Researchers have developed a way to extract the proteins in brewing waste products for use in food and biofuel
Spotted: As anyone who has ever brewed beer knows, the process produces huge mounds of leftover grain. This “spent” grain is what remains after the flavour has been extracted in the brewing process – but it still contains a lot of protein and fibre. Up to now, the main use of spent grain has been as animal feed, but researchers at the Virginia Polytechnic and State University (Virginia Tech) have recently found a way to turn the protein in spent grain into biofuels and more.
The researchers, who presented their results at the spring meeting of the American Chemical Society, developed a novel wet milling fractionation process to separate the protein in the grains from the fibre. Unlike other processes, this one did not involve drying the grains first – which saves a lot of energy. Instead, enzymes are used to aid in separating the fibre and proteins. The result is then sieved to produce two products: a protein concentrate and a fibre-rich product.

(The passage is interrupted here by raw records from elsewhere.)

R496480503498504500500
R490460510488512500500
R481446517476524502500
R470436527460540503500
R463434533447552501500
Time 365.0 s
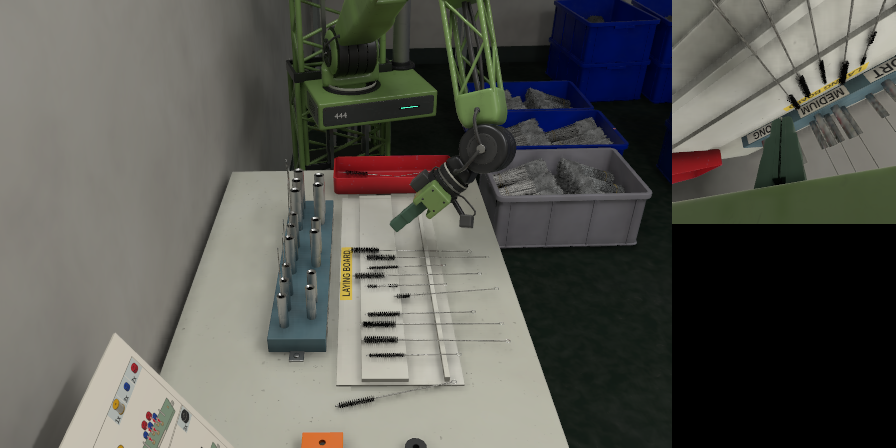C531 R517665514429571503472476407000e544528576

Initially, the research team, led by Haibo Huang, PhD, proposed using the protein concentrate as a more sustainable replacement for fishmeal to feed farmed shrimp. However, they also believe the protein could be used as an ingredient in human food products. For the fibre-rich product, they have found that a newly-discovered species of Bacillus lichenformis can be used to convert sugars to 2,3-butanediol, a compound that is used to make products such as synthetic rubber and the fuel 2-butanol.
This would mean that both the protein and the fibre could be sustainably converted into a protein source, biofuels, plastics and more. Yanhong He, a graduate student who is presenting the work at the meeting explained: “Spent grain has a very high percentage of protein compared to other agricultural waste, so our goal was to find a novel way to extract and use it.” Huang added: “There is a critical need in the brewing industry to reduce waste.”
Spent grain joins a rapidly growing list of agricultural waste products that are being sustainably repurposed for new uses. Almost every week brings another development in this fast-growing space. At Springwise, we have recently covered the use of unwanted oranges for generating electricity and an organism that can turn cardboard into biofuel.